Here a drug pedigree would help to focus the investigation on the actual criminal, but only after the illegitimate drug was detected by some other means.  Without pedigrees in this situation, the criminal would be able to cast doubt into the mind of the investigators and erroneously implicate the innocent wholesaler.

Also, without pedigrees the wholesaler would have no way to definitively prove that they did not supply the illegitimate product, further casting doubt about who is the actual criminal.  Considering the history of criminal wholesalers and the unknowing complicity of legitimate wholesalers who once traded in the secondary “grey” market in the early 2000’s–all of which is so well documented by Katherine Eban–it may not be surprising if an investigator holds some suspicion of that wholesaler today.

I would also like to note to the proponents of Point of Dispense (POD) authentication that a POD approach would not prevent this kind of criminal attack on the supply chain.  Would the criminal bother to authenticate drugs that they know to be illegitimate?  No.


A full pedigree mandate for all drugs in the U.S. supply chain would carry a heavy price tag throughout the supply chain.  As long as the mandate included the requirement that all buyers validate the entire pedigree, and as long as the technology used enables a rigorous validity check, I think that drug pedigrees would effectively block all of the paths of entry of illegitimate drugs into the U.S. supply chain, except when the criminal is in the pharmacy.

The question is, which of the four paths of entry I have listed are actually taking place today?  I don’t know, but I hope investigators from the FDA and the California Board of Pharmacy have a better idea and that they use that information to drive decisions about pedigree mandates from here on.

If it turns out that these drugs are entering “the supply chain” directly at pharmacies, then pedigrees will contribute no value in detection, and only some value in the prosecution of the criminals.  Is that worth the cost?

2 thoughts on “Do We Even Need To Mandate Drug Pedigrees Anymore?”

  1. Would the criminal bother to authenticate drugs that they know to be illegitimate?
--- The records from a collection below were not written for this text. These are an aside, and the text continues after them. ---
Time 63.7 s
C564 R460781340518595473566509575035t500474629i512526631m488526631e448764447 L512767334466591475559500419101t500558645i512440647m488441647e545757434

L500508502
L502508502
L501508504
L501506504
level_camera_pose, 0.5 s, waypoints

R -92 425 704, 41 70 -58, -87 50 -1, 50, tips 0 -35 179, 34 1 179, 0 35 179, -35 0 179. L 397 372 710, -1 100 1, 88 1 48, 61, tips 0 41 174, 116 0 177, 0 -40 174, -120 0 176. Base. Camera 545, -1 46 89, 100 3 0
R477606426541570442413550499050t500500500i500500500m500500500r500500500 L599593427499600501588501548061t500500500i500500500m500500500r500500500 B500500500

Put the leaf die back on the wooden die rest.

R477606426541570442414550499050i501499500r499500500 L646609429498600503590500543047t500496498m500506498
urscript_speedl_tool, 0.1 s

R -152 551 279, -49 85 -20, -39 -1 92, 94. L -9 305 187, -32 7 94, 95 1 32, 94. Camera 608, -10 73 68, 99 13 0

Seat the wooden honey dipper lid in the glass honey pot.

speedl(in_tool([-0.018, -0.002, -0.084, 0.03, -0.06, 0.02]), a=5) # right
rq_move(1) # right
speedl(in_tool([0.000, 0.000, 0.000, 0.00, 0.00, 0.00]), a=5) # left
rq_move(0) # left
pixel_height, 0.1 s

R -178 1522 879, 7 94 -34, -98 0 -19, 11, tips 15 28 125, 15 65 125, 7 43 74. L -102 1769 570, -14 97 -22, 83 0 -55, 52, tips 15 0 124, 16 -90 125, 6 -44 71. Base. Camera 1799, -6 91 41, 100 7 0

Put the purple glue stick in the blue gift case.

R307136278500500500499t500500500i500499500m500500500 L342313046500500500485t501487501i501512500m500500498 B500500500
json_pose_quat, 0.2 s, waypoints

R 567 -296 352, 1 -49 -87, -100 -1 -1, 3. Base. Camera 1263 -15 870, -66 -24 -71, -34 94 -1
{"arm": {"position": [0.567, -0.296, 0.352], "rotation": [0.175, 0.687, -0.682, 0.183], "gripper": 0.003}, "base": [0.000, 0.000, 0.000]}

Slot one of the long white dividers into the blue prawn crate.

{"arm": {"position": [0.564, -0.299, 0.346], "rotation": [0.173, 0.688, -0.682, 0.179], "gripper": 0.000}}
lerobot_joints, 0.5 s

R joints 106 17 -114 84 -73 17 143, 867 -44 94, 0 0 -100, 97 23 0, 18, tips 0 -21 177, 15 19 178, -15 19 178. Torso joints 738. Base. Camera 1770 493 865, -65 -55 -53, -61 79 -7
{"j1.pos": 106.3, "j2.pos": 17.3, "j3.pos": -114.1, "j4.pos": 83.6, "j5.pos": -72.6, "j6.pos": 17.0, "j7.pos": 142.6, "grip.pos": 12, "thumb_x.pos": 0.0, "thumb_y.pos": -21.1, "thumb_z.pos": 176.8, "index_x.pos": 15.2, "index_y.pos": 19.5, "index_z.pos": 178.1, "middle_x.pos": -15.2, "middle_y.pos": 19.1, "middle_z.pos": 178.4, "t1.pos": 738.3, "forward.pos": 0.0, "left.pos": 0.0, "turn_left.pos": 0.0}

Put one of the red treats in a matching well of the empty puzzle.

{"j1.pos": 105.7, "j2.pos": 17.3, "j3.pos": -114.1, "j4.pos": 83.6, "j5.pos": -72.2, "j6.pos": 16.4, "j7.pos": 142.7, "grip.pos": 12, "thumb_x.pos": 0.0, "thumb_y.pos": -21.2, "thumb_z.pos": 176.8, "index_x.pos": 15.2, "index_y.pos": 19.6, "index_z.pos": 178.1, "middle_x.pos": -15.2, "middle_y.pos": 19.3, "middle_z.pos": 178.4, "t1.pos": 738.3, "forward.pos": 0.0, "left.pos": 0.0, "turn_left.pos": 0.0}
No.
    Unless the Pharmacy Benefit Manager required it for payment.

  2. Dirk,

    Great points. I have enormous respect for Ms. Eban’s research, but her case studies and examples are far out-of-date. Her editorial in the New York Times earlier this year was highly misleading, which why I was so critical of her in “Reality Check on Supply Chain Security” (“).

    Perhaps the pedigree laws are becoming like the TSA: Using Tomorrow’s Technology to Protect Us from Yesterday’s Threats.